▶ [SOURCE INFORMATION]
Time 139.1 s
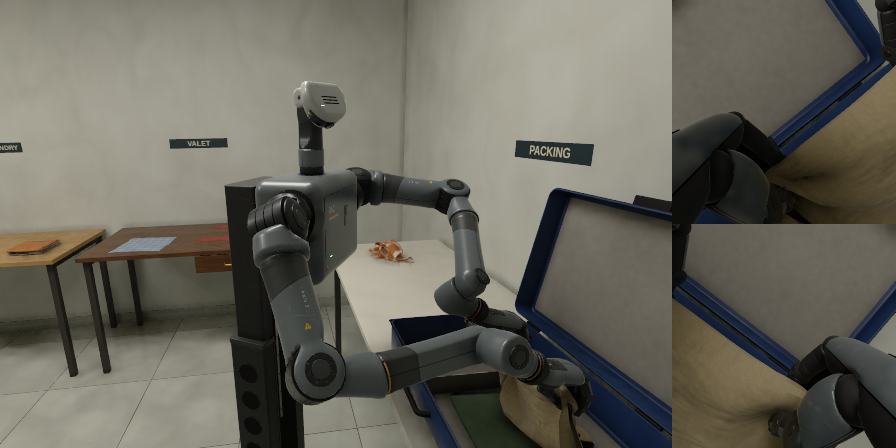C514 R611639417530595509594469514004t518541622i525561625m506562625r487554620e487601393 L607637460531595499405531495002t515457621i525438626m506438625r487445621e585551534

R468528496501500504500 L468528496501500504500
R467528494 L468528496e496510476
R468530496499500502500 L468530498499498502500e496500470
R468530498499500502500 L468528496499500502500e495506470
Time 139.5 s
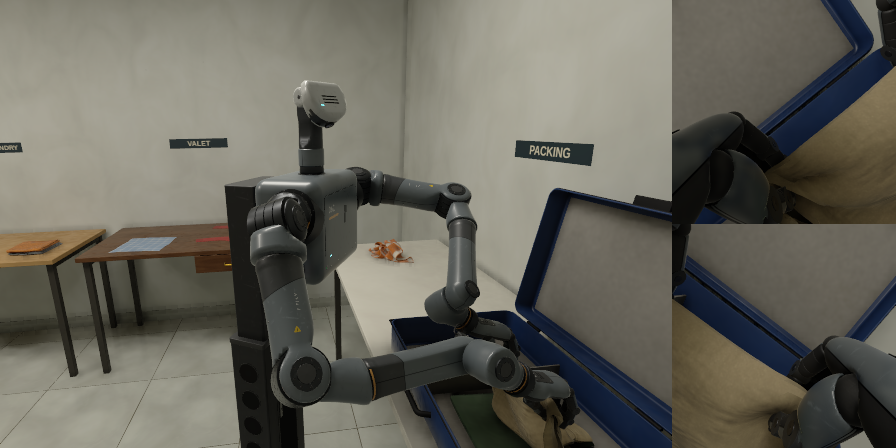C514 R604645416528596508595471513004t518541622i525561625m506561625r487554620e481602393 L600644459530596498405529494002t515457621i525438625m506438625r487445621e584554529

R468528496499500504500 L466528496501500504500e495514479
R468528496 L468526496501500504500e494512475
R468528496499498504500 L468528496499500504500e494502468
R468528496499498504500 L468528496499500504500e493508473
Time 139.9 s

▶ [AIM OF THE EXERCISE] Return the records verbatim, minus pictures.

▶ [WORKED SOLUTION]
Time 139.1 s
C514 R611639417530595509594469514004t518541622i525561625m506562625r487554620e487601393 L607637460531595499405531495002t515457621i525438626m506438625r487445621e585551534

R468528496501500504500 L468528496501500504500
R467528494 L468528496e496510476
R468530496499500502500 L468530498499498502500e496500470
R468530498499500502500 L468528496499500502500e495506470
Time 139.5 s
C514 R604645416528596508595471513004t518541622i525561625m506561625r487554620e481602393 L600644459530596498405529494002t515457621i525438625m506438625r487445621e584554529

R468528496499500504500 L466528496501500504500e495514479
R468528496 L468526496501500504500e494512475
R468528496499498504500 L468528496499500504500e494502468
R468528496499498504500 L468528496499500504500e493508473
Time 139.9 s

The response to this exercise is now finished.